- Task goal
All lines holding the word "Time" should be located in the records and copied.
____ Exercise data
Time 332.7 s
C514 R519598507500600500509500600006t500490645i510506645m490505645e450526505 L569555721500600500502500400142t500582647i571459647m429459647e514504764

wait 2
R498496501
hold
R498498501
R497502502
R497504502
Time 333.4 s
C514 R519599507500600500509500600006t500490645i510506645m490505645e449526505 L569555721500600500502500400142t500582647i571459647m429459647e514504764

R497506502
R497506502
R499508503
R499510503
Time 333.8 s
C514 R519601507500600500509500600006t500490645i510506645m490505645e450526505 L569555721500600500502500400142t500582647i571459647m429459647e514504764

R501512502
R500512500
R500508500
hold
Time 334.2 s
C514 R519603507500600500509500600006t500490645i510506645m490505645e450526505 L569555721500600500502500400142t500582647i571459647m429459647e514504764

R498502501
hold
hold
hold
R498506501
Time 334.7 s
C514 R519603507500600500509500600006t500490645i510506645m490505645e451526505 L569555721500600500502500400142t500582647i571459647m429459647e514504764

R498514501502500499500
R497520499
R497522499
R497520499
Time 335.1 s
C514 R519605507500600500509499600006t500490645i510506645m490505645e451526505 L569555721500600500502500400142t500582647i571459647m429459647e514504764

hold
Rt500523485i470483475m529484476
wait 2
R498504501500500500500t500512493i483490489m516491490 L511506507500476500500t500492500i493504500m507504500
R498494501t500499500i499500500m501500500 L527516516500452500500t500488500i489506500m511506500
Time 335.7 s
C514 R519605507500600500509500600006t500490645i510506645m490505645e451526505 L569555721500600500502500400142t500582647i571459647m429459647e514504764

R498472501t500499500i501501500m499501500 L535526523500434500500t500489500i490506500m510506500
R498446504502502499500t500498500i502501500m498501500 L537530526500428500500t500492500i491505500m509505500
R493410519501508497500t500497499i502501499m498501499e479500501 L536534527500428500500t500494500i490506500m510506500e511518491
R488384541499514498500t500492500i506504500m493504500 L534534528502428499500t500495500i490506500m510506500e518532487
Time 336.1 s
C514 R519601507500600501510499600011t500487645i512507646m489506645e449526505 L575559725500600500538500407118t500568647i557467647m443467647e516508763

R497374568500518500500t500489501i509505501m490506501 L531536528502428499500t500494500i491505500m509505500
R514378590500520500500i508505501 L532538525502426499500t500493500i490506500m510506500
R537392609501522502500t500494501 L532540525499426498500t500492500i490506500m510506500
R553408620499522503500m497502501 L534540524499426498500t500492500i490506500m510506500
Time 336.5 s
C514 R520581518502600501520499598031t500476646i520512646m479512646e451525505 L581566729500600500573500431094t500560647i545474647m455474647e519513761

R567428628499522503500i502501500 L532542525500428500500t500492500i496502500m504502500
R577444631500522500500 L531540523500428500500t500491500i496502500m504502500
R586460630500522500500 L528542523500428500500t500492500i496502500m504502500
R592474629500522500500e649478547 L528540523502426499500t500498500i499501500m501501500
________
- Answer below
Time 332.7 s
Time 333.4 s
Time 333.8 s
Time 334.2 s
Time 334.7 s
Time 335.1 s
Time 335.7 s
Time 336.1 s
Time 336.5 s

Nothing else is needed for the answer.